Born in Gainesville, Rooks did a rural rotation as a UF College of Medicine student and found his niche.

“My dream was to open the Rooks Clinic and bait shop,” says the avid fisherman.

After his family medicine residency at UF, he accepted a position at UF’s rural clinic and has remained the backbone of the college’s rural medicine program.

Dr. Larry Rooks greets local residents Jarrett and Helen Liles at a local restaurant. Jarrett was an EMT for Dixie County about 20 years ago. Close-knit Dixie County has one high school and locals say everyone knows everyone. Photo by Maria Belen Farias

Dr. Larry Rooks greets local residents Jarrett and Helen Liles at a local restaurant. Jarrett was an EMT for Dixie County about 20 years ago. Close-knit Dixie County has one high school and locals say everyone knows everyone. Photo by Maria Belen Farias

“It’s not everybody who will go out to the boondocks and make it home,” says Rooks with a grin. “It depends how much you like swamp cabbage and mud bogging or stuff like that.”

Robert Hatch, MD, UF’s director of medical education in the department of community health and family medicine, has worked with Rooks for 20 years in the rural clinic and calls him “the epitome of rural medicine … taking care of everything from sting ray stings to stabbings to colds.”
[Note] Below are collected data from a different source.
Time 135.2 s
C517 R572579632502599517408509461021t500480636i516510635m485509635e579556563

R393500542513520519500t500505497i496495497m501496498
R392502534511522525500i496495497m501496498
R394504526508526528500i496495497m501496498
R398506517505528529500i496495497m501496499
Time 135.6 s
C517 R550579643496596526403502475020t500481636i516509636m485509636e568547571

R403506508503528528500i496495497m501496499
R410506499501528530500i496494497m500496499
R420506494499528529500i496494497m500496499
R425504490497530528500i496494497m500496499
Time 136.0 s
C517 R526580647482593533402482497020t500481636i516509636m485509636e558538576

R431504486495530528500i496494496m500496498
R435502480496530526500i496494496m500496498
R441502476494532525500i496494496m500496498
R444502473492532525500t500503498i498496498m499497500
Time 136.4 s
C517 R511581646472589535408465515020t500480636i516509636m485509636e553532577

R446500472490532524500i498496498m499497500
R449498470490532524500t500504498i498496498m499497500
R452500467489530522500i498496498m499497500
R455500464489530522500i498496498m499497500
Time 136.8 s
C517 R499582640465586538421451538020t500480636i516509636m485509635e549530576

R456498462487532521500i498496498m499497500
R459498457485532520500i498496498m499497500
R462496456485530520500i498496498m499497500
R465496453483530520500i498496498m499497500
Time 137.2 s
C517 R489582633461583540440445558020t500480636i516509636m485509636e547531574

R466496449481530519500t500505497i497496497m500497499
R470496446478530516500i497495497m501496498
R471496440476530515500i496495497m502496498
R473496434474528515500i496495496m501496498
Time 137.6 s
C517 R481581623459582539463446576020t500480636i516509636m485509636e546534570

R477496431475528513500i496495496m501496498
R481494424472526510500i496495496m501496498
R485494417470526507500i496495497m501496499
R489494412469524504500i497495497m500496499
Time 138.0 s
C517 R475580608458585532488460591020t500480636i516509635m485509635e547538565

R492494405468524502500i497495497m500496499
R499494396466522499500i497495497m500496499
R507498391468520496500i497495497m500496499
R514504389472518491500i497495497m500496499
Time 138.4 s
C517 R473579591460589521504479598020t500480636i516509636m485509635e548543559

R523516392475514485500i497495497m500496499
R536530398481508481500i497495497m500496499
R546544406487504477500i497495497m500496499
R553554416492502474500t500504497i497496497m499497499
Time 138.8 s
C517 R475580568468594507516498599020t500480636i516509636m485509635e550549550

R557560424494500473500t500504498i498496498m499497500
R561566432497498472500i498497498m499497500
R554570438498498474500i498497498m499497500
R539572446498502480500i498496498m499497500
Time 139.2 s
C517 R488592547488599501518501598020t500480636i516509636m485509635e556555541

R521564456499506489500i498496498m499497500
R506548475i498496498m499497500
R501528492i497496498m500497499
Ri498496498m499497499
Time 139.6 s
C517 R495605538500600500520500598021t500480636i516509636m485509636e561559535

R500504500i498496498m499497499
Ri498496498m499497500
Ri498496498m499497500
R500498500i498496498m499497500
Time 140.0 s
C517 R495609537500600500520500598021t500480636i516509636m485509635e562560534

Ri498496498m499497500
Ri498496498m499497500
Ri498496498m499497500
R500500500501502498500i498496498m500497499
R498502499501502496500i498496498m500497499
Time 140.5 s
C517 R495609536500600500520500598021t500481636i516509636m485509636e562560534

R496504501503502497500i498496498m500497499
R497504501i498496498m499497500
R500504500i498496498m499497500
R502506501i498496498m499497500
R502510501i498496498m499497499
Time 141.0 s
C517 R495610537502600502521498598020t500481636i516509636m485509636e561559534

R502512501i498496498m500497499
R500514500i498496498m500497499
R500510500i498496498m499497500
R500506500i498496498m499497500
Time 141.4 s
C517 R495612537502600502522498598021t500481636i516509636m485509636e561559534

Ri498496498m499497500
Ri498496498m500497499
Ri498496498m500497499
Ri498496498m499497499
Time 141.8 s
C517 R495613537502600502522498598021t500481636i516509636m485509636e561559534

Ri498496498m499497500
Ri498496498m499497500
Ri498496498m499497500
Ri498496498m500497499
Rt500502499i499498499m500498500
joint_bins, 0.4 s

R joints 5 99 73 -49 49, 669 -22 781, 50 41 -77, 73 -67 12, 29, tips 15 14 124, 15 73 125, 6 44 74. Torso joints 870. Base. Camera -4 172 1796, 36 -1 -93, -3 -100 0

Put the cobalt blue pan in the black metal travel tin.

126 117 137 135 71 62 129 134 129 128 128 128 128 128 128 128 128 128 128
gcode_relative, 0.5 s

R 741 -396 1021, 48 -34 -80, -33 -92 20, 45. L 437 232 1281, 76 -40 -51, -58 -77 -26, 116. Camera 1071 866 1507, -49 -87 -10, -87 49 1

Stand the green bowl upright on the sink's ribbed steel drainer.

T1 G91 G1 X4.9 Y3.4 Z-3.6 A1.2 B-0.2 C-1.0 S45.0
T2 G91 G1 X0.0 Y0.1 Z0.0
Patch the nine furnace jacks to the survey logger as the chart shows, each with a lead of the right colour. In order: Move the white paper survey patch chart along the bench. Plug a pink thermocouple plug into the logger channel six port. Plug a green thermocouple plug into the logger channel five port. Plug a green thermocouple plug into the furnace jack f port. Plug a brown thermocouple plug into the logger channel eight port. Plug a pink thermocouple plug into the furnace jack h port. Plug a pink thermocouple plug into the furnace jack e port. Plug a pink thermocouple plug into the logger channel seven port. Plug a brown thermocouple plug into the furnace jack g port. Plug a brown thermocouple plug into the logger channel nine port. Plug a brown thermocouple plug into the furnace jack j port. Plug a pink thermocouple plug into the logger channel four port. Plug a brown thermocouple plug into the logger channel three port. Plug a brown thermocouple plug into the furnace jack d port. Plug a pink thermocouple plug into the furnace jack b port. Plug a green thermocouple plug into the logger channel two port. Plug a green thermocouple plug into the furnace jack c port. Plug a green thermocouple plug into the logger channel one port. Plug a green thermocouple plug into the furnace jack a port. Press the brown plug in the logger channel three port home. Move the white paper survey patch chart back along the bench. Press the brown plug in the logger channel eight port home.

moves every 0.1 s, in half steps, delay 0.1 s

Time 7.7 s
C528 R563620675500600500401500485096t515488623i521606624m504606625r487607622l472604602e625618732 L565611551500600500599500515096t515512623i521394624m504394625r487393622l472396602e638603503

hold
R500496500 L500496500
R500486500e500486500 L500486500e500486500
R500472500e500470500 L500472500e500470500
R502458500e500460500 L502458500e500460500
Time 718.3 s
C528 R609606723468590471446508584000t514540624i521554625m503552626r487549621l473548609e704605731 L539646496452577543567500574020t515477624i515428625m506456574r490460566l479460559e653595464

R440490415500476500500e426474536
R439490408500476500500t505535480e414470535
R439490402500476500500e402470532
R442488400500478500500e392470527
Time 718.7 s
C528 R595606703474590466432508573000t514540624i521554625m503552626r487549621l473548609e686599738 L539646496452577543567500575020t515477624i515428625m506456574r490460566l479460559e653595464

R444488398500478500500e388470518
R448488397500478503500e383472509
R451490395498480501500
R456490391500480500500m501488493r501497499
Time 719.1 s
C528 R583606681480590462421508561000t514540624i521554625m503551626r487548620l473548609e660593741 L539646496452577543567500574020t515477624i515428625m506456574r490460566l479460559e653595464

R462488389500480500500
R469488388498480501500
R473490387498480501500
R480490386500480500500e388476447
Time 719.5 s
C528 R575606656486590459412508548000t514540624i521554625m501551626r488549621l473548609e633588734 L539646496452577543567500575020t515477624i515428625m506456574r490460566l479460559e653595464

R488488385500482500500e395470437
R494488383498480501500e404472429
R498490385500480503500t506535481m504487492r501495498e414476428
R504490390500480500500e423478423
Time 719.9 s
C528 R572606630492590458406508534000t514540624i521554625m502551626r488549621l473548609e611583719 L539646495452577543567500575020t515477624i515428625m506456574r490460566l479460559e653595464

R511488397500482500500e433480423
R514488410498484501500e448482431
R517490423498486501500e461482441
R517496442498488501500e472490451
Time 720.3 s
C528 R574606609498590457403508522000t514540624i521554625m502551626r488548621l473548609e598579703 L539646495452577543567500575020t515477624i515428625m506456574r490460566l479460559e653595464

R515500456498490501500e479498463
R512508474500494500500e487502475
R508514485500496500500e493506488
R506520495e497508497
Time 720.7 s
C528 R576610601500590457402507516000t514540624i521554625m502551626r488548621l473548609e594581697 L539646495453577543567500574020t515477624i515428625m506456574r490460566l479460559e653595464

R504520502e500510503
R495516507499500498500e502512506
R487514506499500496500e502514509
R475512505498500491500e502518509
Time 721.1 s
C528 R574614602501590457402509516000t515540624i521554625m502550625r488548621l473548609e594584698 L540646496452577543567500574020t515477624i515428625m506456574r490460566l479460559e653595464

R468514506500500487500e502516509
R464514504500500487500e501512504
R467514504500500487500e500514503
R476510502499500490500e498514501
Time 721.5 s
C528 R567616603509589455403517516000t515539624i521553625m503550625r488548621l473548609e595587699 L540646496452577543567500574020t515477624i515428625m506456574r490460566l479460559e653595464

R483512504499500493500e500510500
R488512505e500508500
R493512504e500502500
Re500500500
But being a rural physician has its challenges. First, there are fewer resources and the isolation from the larger health care community. Lab results often take longer to come back and physicians have to depend more on their individual clinical skills and judgment.

Yet, Rooks’ genuine affection for his patients and his connection to the community is obvious.

Climbing into his old minivan with 270,000 miles and a CB radio, Rooks drives around the area, pointing out its few landmarks — like the county’s sole high school, where he taught a personal hygiene course for a class of special needs students, and the local library, where he has played the banjo and sang a frog song for children’s programs.

When asked about the need for rural practitioners, Rooks recalls one of his now deceased patients, an old widower who lived alone in a little house out in the woods. The old man loved his independence and being out in the country, but he had a stroke that left him wheelchair bound.

After the old man checked himself out of the nursing home and returned to his house, Rooks told him he really shouldn’t be living alone. But the old man said he wasn’t afraid of dying — he just wanted to live out the rest of his life on his terms.

Rooks took care of the old man, until he died one day in his little home in the woods.

“Particularly if you’re out in the boondocks, to have somebody just willing to be your advocate and help you along on your terms is invaluable,” Rooks says. “When you do that for somebody, I think you do feel particularly gratified.”